Indentation of this last line should have been two tabs.

> +menuconfig BR2_PACKAGE_TESSERACT_OCR
> +	bool "tesseract-ocr"
> +	depends on BR2_INSTALL_LIBSTDCPP
> +	depends on BR2_TOOLCHAIN_HAS_THREADS
> +	depends on BR2_TOOLCHAIN_GCC_AT_LEAST_4_8 # C++11
> +	depends on BR2_USE_MMU # fork()
> +	depends on !BR2_STATIC_LIBS
> +	select BR2_PACKAGE_JPEG
> +	select BR2_PACKAGE_LEPTONICA
> +	select BR2_PACKAGE_LIBPNG
> +	select BR2_PACKAGE_TIFF

I don't see where jpeg, libpng and tiff are mandatory. In fact, I don't
see them being used by tesseract-ocr, so I've dropped those
dependencies for nwo.


> +TESSERACT_OCR_VERSION = 3.05.00
> +TESSERACT_OCR_DATA_VERSION = 3.04.00
> +TESSERACT_OCR_SITE = $(call github,tesseract-ocr,tesseract,$(TESSERACT_OCR_VERSION))
> +TESSERACT_OCR_LICENSE = Apache-2.0
> +TESSERACT_OCR_LICENSE_FILES = COPYING
> +
> +# Source from github, no configure script provided
> +TESSERACT_OCR_AUTORECONF = YES
> +
> +TESSERACT_OCR_DEPENDENCIES += leptonica jpeg libpng tiff

I've dropped jpeg, libpng and tiff. Instead, I've added host-pkgconf
which is really needed since configure.ac uses PKG_CHECK_MODULES().

I've also passed --disable-opencl since your package hasn't added
explicit support for OpenCL.

> +# Language data files download
> +ifeq ($(BR2_PACKAGE_TESSERACT_OCR_LANG_ENG),y)
> +TESSERACT_OCR_DATA_FILES += eng.traineddata
> +endif
> +
> +ifeq ($(BR2_PACKAGE_TESSERACT_OCR_LANG_FRA),y)
> +TESSERACT_OCR_DATA_FILES += fra.traineddata
> +endif
> +
> +ifeq ($(BR2_PACKAGE_TESSERACT_OCR_LANG_DEU),y)
> +TESSERACT_OCR_DATA_FILES += deu.traineddata
> +endif
> +
> +ifeq ($(BR2_PACKAGE_TESSERACT_OCR_LANG_SPA),y)
> +TESSERACT_OCR_DATA_FILES += spa.traineddata
> +endif
> +
> +ifeq ($(BR2_PACKAGE_TESSERACT_OCR_LANG_CHI_SIM),y)
> +TESSERACT_OCR_DATA_FILES += chi_sim.traineddata
> +endif
> +
> +ifeq ($(BR2_PACKAGE_TESSERACT_OCR_LANG_CHI_TRA),y)
> +TESSERACT_OCR_DATA_FILES += chi_tra.traineddata
> +endif

Regarding the language files, I'm not entirely happy with the current
solution, but I couldn't come up with something better. I looked at the
two following options:

 * Creating a separate package for the tessdata repository
   https://github.com/tesseract-ocr/tessdata/, but this repository is
   3.4GB in size, which is admittedly a bit annoying to download when
   you just want a single language.

 * Since the list of languages is quite long, having an explicit option
   for each of them is a bit annoying. So I looked into turning your
   one-option-per-language idea into a single option with a space
   separated list of languages. Except that we anyway need to have the
   hash file for each language in tesseract-ocr.hash.

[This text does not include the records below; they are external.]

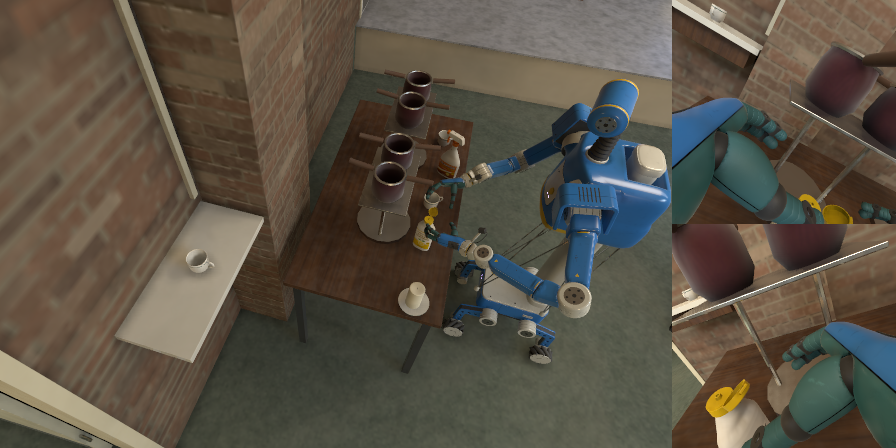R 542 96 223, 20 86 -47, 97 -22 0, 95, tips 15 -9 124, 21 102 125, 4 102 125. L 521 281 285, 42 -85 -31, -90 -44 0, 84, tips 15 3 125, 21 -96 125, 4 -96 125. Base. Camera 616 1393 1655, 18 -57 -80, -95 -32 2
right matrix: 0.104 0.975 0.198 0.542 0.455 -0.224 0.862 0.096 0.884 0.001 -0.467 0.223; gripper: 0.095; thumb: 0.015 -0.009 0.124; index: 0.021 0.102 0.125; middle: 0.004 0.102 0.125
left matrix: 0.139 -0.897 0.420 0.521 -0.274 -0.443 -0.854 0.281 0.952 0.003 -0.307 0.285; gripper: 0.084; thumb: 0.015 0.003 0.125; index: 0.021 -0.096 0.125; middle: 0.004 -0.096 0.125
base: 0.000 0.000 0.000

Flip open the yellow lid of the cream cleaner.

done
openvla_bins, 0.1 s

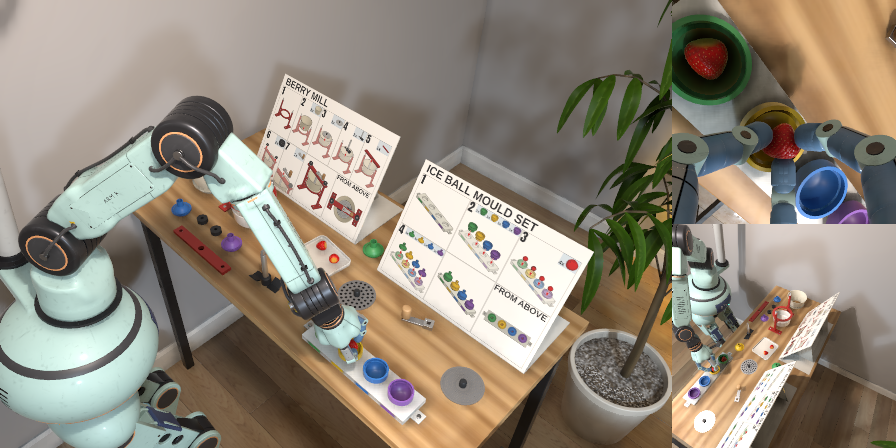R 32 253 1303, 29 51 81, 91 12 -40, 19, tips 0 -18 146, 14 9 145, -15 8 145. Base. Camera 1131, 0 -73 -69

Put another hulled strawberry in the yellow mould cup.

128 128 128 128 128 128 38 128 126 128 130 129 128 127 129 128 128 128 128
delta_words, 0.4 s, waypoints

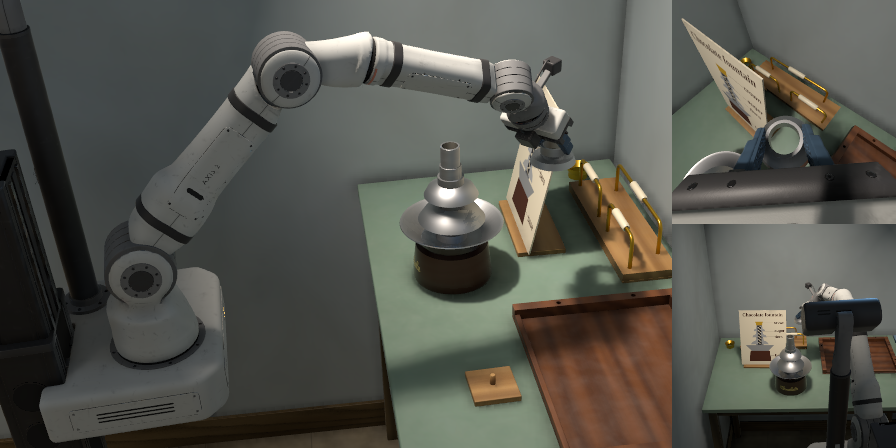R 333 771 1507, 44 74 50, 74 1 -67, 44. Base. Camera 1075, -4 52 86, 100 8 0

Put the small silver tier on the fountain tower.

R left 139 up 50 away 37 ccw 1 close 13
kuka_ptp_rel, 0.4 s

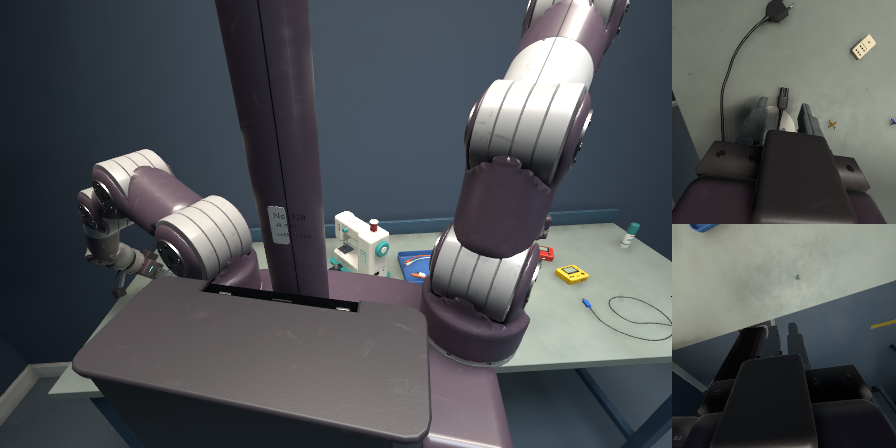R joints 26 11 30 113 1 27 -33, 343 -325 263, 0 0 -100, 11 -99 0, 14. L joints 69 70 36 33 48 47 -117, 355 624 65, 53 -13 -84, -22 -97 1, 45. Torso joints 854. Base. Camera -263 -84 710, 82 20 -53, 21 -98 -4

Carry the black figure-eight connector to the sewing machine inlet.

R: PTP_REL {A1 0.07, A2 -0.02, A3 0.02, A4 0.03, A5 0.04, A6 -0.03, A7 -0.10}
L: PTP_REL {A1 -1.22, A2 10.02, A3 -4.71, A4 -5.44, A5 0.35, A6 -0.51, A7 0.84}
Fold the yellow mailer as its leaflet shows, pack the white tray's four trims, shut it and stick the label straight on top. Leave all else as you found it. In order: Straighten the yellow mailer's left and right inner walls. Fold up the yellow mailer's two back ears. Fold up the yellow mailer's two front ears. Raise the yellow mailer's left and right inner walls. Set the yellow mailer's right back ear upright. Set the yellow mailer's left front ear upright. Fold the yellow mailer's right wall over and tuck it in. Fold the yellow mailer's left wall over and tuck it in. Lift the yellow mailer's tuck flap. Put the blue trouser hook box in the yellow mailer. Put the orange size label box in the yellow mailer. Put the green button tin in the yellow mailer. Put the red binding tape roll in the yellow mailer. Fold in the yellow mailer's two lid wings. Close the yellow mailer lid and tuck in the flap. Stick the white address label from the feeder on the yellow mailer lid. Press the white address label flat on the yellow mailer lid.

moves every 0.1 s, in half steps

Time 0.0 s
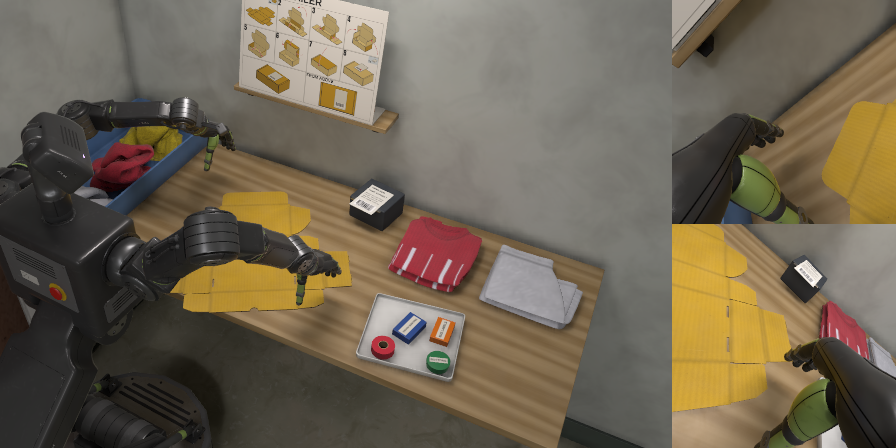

So in the end, I kept it as-is. We'll see if other folks have better
idea.

So in the mean time, I've applied with the fixes described above.

Thanks!

Thomas
-- 
Thomas Petazzoni, CTO, Free Electrons
Embedded Linux and Kernel engineering
http://free-electrons.com

  reply	other threads:[~2017-03-19 13:54 UTC|newest]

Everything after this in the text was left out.